De fait, le tout premier cas de COVID-19 au Nunavut a été recensé au mois de novembre, soit quelque huit mois après le début de la crise sanitaire.

Après avoir traversé une récente éclosion d’infections, Iqaluit dénombre désormais neuf cas actifs. Elle demeure à ce jour la seule communauté du territoire recensant des cas.

Adam Arreak Lightstone croit toutefois qu’il est temps de repenser les restrictions d’isolement.

S’isoler pendant deux semaines dans une chambre d’hôtel est vraiment éprouvant, soutient-il. J’ai entendu beaucoup de témoignages très sérieux et préoccupants au sujet de jeunes qui ont souffert decette expérience.
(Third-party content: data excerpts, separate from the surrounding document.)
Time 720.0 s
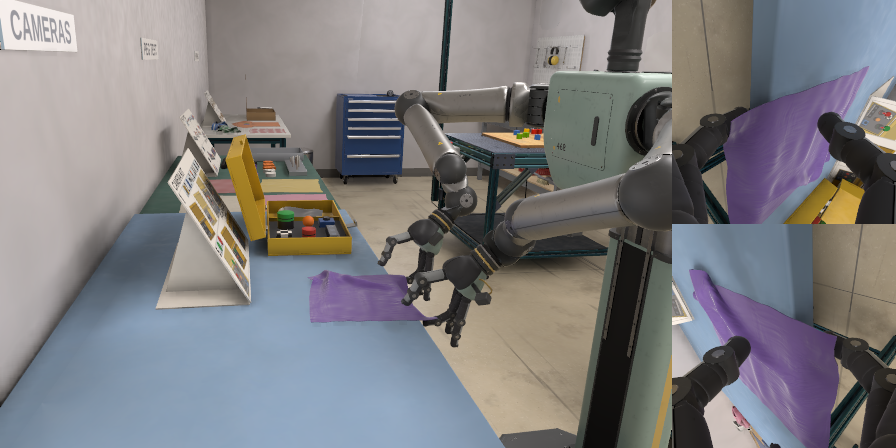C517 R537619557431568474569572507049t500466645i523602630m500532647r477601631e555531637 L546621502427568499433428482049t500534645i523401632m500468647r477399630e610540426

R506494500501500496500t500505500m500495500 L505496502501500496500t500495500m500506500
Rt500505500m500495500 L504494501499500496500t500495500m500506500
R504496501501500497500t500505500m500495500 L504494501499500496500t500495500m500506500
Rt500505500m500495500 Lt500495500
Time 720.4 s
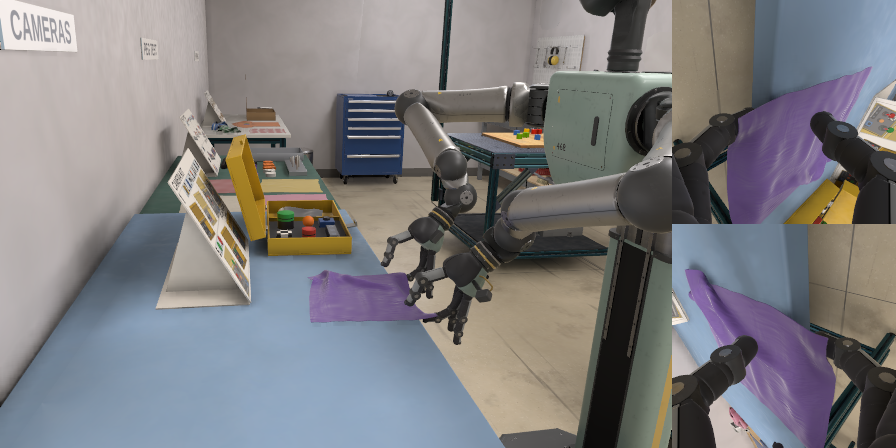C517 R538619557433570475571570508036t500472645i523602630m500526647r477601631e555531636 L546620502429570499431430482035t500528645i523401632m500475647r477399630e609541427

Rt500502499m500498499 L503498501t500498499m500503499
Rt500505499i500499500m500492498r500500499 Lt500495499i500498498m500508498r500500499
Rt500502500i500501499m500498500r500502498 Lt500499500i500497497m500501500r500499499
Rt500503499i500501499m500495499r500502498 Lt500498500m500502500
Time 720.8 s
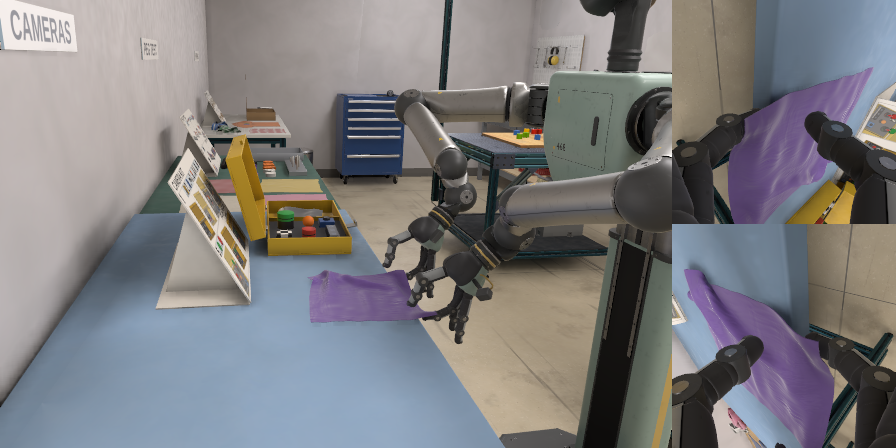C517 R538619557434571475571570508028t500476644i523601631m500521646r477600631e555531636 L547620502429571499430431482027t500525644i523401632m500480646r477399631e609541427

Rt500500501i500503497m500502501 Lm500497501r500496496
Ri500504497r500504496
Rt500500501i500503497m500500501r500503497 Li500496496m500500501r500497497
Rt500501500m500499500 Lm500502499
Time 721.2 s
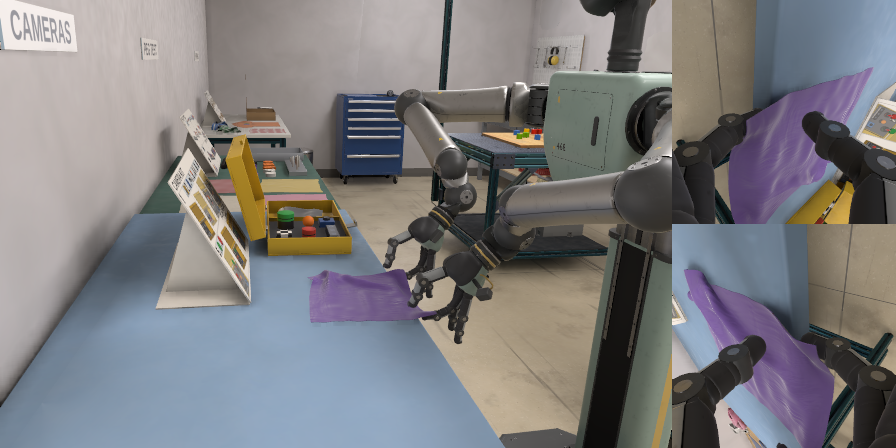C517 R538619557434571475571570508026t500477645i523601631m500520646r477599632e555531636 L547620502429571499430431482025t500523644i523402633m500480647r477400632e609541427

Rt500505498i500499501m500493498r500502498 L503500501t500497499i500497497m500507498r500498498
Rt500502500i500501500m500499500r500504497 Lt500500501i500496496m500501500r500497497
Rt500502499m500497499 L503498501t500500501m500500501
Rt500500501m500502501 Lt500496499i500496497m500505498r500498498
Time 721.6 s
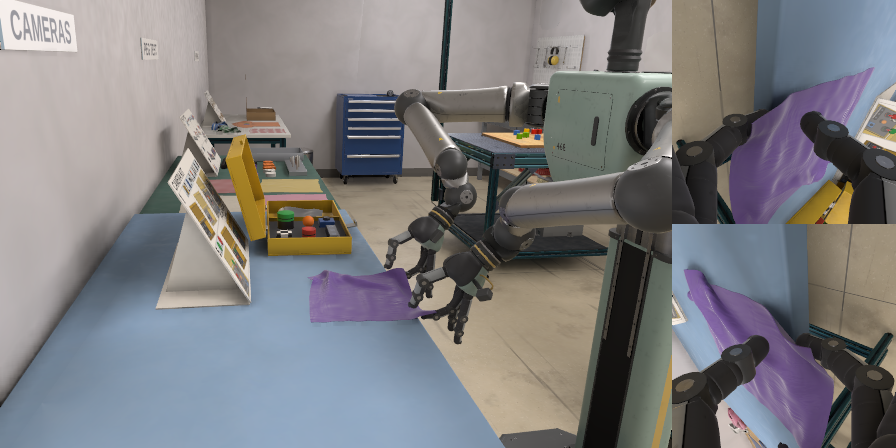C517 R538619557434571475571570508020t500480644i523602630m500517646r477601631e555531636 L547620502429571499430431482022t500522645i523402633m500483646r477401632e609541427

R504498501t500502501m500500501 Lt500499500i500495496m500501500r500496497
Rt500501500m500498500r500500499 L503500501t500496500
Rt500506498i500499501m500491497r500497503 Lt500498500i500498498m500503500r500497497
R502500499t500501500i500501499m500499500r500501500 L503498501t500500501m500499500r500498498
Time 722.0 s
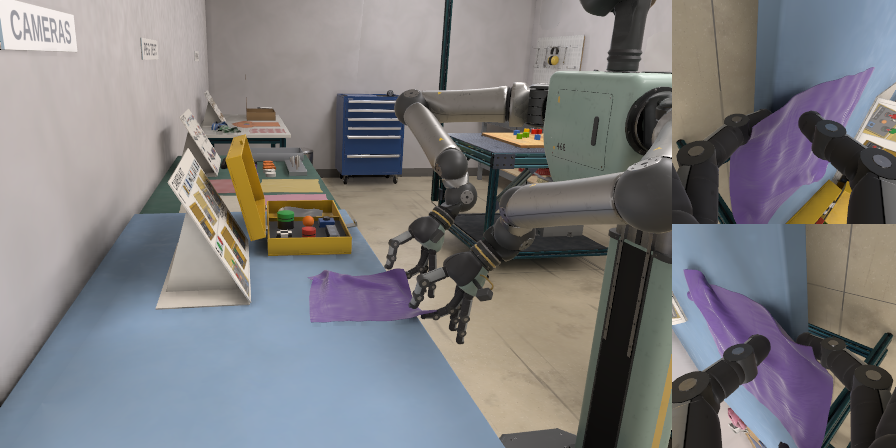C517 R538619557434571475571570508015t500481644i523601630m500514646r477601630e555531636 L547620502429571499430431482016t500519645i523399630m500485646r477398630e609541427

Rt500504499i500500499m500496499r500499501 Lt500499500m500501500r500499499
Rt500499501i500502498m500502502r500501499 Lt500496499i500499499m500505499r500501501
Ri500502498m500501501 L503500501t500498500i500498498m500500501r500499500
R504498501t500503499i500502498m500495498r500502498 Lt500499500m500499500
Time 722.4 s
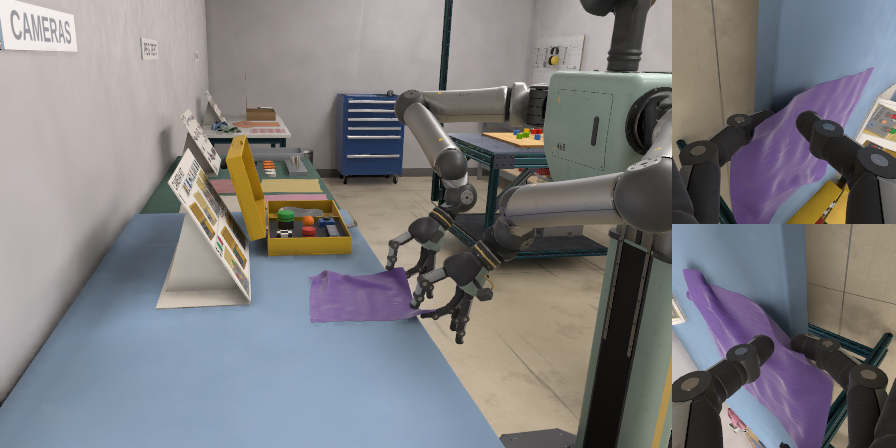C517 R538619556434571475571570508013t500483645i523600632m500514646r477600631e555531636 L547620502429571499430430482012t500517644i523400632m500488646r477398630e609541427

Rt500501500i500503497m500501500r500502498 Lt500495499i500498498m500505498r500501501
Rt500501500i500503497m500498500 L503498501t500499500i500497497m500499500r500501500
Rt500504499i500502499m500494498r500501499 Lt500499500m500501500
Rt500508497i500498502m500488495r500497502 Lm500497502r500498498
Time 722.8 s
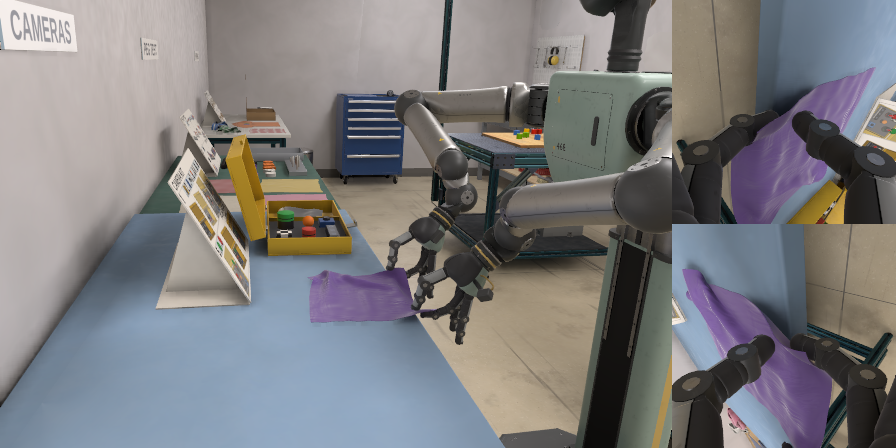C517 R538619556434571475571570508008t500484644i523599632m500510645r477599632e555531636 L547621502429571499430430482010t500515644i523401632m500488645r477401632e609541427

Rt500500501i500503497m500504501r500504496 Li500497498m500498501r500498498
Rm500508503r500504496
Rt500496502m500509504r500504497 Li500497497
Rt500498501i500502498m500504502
« Je pense qu’il est temps que le gouvernement du Nunavut pèse le pour et le contre des centres d’isolement », croit Adam Arreak Lighstone.

« Je pense qu’il est temps que le gouvernement du Nunavut pèse le pour et le contre des centres d’isolement », croit Adam Arreak Lightstone. (Matisse Harvey / Radio-Canada)

Il faut aussi tenir compte de l’engagement financier, qui a été considérable, souligne-t-il.

En mai, ces centres de quarantaine avaient déjà coûté environ 82 millions de dollars aux gouvernements territorial et fédéral. En moyenne, la facture d’une quarantaine de 14 jours s’élève à environ 5000 $ par personne, une somme assumée par les autorités sanitaires du Nunavut.

Le premier ministre du Nunavut, Joe Savikataaq, admet que les restrictions en vigueur au territoire ne pourront pas demeurer telles quelles éternellement. Notre objectif a toujours été de fermer les centres de quarantaine dès que nous le pouvons, assure-t-il.

Il indique que le gouvernement étudie diverses options qui s’appuient notamment sur le taux de vaccination dans le Sud et sur le nombre d’infections, dit-il.

Au moment de la publication de cet article, le médecin hygiéniste en chef n’avait pu nous accorder d’entrevue. Il tiendra un point de presse vendredi matin pour faire le point sur la situation de COVID-19 au territoire.